Los datos corresponden al seguimiento realizado por el área de Epidemiología del Ministerio de Salud Pública de Salta hasta la semana epidemiológica 26, que finalizó el 4 de julio. En ese período se notificó un nuevo caso en Capital, mientras que el acumulado anual alcanzó las 256 personas afectadas.
Del total registrado, 215 casos corresponden al departamento Capital. También se contabilizaron 18 episodios en San Martín, 16 en Anta, uno en Orán, uno en Rosario de la Frontera y cinco casos correspondientes a personas con residencia en otras provincias.
Ante esta situación, las autoridades sanitarias recordaron la importancia de reforzar las medidas de prevención en viviendas y espacios cercanos, especialmente durante los meses de mayor calor, cuando aumenta la presencia de estos arácnidos.
El alacrán más frecuente en Salta suele ser de color castaño claro, con tres franjas marrones sobre el lomo, patas sin manchas y pinzas finas y alargadas. Puede medir entre 4 y 6,5 centímetros y posee un aguijón con el que inyecta una toxina que afecta principalmente al sistema nervioso.
Estos animales suelen ingresar a los hogares en busca de alimento, ya que se alimentan de insectos como cucarachas y arañas. Tienen hábitos nocturnos y pueden esconderse en grietas, desagües, acumulaciones de madera, ladrillos, escombros, depósitos y otros lugares oscuros.
Desde Salud Pública señalaron que las picaduras suelen producirse con mayor frecuencia en los pies y piernas, especialmente durante noches calurosas o jornadas con cambios climáticos. Ante una picadura, se recomienda aplicar frío en la zona afectada y acudir de inmediato al centro de salud más cercano.
También se aconseja, si es posible, conservar el alacrán vivo o muerto para facilitar su identificación por parte del personal sanitario. En caso de eliminarlo, se debe evitar aplastarlo o destruirlo, ya que esto puede dificultar el reconocimiento de la especie.
En la ciudad de Salta, las personas afectadas deben dirigirse a la guardia del hospital Señor del Milagro, mientras que quienes viven en el interior provincial deben concurrir al hospital o centro asistencial más cercano.
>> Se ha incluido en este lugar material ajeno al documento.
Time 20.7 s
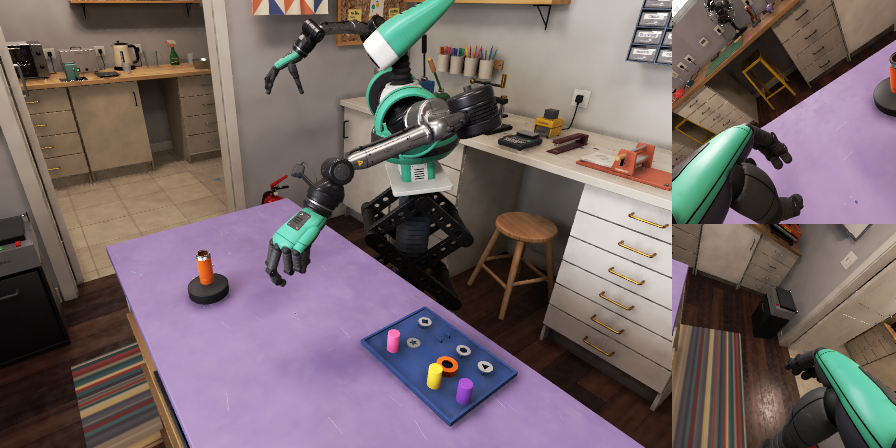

Para reducir el riesgo de picaduras, se recomienda mantener los ambientes limpios y ventilados, evitar la acumulación de objetos que puedan servir de refugio, sellar grietas en paredes y pisos y colocar protecciones en rejillas y desagües.
Además, es importante revisar la ropa y el calzado antes de utilizarlos, evitar caminar descalzo en patios o jardines y controlar especialmente los lugares donde juegan los niños. También se aconseja revisar la cama antes de acostarse si previamente se detectó la presencia de un alacrán dentro del domicilio.
Las picaduras pueden provocar dolor intenso, ardor, enrojecimiento y adormecimiento en la zona afectada. En algunos casos, principalmente en niños, pueden aparecer síntomas más generales como fiebre, sudoración, vómitos, temblores, alteraciones cardíacas o dificultades visuales, por lo que la atención médica rápida resulta fundamental.